It is the goal of classification and regression to build a data mining model that can be used for prediction. To construct such a model, we are given a set of training records, each having several attributes. These attributes can either be numerical (for example, age or salary) or categorical (for example, profession or gender). There is one distinguished attribute, the dependent attribute; the other attributes are called predictor attributes. If the dependent attribute is categorical, the problem is a classification problem. If the dependent attribute is numerical, the problem is a regression problem. It is the goal of classification and regression to construct a data mining model that predicts the (unknown) value for a record where the value of the dependent attribute is unknown. (We call such a record an unlabeled record.) Classification and regression have a wide range of applications, including scientific experiments, medical diagnosis, fraud detection, credit approval, and target marketing (Hand, 1997).
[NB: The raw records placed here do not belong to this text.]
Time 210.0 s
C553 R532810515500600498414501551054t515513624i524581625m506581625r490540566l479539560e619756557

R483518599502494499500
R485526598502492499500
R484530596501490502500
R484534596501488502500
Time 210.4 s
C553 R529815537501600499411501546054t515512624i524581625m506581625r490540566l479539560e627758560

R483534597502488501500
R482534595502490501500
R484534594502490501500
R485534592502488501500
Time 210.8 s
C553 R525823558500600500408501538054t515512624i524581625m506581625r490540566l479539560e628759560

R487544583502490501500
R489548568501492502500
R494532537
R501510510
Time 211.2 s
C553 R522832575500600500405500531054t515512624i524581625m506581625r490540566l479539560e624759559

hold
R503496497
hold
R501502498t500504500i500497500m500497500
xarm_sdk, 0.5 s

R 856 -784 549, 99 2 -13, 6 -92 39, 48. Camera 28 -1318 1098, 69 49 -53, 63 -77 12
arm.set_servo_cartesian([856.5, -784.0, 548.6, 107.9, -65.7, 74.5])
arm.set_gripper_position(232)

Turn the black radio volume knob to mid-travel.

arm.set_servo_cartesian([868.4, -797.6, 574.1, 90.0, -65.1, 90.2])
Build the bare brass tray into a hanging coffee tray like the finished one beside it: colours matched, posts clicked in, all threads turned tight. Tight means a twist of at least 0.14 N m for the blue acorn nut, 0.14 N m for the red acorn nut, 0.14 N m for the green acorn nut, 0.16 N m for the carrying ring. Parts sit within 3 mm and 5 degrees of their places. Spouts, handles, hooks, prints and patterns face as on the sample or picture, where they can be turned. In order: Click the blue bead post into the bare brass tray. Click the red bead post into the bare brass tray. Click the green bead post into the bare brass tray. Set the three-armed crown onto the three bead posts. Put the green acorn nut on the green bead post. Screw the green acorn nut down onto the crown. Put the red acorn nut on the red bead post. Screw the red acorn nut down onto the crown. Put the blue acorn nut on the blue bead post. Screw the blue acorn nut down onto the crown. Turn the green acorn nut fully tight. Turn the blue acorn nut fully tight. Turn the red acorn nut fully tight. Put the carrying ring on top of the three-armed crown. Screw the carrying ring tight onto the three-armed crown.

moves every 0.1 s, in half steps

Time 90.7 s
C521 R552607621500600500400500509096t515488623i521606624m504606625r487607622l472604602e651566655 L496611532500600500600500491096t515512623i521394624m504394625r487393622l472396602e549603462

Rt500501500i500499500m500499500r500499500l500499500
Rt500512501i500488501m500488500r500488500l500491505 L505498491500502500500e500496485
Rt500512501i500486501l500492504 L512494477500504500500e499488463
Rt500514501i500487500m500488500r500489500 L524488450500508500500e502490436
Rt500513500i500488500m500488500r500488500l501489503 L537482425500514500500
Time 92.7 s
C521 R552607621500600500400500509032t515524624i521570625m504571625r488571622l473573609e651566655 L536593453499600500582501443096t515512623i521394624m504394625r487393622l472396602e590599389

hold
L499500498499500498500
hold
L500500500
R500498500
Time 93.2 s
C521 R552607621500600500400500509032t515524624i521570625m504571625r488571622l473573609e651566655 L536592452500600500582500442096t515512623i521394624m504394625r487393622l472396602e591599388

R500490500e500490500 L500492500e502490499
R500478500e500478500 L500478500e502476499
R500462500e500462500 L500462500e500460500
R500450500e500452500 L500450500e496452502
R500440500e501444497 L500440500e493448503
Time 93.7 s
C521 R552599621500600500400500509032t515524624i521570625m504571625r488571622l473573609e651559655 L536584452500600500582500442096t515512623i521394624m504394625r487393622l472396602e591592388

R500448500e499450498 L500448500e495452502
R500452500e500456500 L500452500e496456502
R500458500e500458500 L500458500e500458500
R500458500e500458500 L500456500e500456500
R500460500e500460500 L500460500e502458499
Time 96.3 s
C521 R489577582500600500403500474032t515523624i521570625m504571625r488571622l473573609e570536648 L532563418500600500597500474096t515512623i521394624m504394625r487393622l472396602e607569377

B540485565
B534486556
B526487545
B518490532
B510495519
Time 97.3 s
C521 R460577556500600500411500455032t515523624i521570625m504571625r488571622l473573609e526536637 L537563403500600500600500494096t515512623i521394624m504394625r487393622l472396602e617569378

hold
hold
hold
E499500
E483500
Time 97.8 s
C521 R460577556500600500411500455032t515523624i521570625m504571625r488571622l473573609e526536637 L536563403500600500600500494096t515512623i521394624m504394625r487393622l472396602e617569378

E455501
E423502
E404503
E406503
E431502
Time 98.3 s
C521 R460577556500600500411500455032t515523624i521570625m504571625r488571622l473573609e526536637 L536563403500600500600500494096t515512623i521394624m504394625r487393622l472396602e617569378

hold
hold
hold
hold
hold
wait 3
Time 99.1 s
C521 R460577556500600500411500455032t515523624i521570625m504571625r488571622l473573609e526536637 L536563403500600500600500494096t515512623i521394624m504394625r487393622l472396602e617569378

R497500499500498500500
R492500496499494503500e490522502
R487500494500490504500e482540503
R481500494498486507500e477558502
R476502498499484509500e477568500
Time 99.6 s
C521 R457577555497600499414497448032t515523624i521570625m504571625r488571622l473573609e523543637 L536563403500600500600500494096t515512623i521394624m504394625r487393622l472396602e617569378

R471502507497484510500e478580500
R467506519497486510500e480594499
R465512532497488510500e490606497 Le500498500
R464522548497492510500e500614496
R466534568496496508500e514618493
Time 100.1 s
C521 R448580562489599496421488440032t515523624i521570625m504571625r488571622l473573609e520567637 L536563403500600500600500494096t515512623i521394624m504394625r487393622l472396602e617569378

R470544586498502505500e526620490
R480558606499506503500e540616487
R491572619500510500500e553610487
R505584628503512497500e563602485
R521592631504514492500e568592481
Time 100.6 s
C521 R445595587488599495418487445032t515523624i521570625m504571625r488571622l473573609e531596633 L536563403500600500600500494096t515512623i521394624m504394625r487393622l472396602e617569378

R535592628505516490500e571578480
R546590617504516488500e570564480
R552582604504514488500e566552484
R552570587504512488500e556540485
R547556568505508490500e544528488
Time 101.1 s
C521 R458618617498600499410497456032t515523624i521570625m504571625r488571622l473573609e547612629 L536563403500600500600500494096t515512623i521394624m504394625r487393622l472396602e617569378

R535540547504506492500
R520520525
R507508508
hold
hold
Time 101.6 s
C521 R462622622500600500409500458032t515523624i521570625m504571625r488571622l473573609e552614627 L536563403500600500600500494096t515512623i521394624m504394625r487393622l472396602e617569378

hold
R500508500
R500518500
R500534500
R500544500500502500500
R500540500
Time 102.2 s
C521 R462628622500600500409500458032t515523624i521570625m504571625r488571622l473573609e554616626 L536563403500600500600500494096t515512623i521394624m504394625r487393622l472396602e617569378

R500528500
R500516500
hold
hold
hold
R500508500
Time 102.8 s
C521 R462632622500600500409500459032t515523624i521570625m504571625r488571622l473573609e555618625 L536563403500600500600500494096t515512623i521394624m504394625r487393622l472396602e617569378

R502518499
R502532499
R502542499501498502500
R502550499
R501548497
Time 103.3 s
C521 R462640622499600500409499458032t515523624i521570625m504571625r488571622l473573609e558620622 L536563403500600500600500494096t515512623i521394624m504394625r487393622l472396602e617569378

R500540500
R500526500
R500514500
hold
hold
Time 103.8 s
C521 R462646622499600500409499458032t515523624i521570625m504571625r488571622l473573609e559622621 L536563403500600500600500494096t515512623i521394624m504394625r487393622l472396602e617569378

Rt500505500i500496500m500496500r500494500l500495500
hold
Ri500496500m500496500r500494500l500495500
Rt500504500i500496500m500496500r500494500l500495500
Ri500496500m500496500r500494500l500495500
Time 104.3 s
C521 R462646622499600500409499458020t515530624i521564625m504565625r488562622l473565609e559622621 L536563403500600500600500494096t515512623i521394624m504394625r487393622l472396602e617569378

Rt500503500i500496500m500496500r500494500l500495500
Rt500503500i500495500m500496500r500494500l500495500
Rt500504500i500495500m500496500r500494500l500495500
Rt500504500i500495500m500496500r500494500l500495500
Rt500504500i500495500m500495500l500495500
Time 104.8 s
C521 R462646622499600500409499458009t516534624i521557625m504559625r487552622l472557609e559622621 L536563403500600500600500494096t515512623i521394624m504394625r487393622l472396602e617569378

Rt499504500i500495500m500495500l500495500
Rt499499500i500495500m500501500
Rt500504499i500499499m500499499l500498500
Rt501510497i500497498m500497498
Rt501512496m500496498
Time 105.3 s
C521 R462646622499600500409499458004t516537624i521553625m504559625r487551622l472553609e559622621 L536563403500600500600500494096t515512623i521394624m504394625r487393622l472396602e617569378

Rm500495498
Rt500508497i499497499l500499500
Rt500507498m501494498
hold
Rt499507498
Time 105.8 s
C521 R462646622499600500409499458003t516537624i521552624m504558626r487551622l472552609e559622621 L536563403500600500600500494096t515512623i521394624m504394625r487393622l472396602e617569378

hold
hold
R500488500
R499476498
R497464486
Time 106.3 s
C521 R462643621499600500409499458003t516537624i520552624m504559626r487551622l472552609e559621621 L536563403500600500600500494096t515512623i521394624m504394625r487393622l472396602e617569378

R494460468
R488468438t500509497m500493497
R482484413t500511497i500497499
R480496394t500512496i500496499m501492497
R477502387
Many classification and regression models have been proposed in the literature, among the more popular models are neural networks, genetic algorithms, Bayesian methods, linear and log-linear models and other statistical methods, decision tables, and tree-structured models, the focus of this chapter (Breiman, Friedman, Olshen, & Stone, 1984). Tree-structured models, socalled decision trees, are easy to understand, they are non-parametric and thus do not rely on assumptions about the data distribution, and they have fast construction methods even for large training datasets (Lim, Loh, & Shih, 2000). Most data mining suites include tools for classification and regression tree construction (Goebel & Gruenwald, 1999).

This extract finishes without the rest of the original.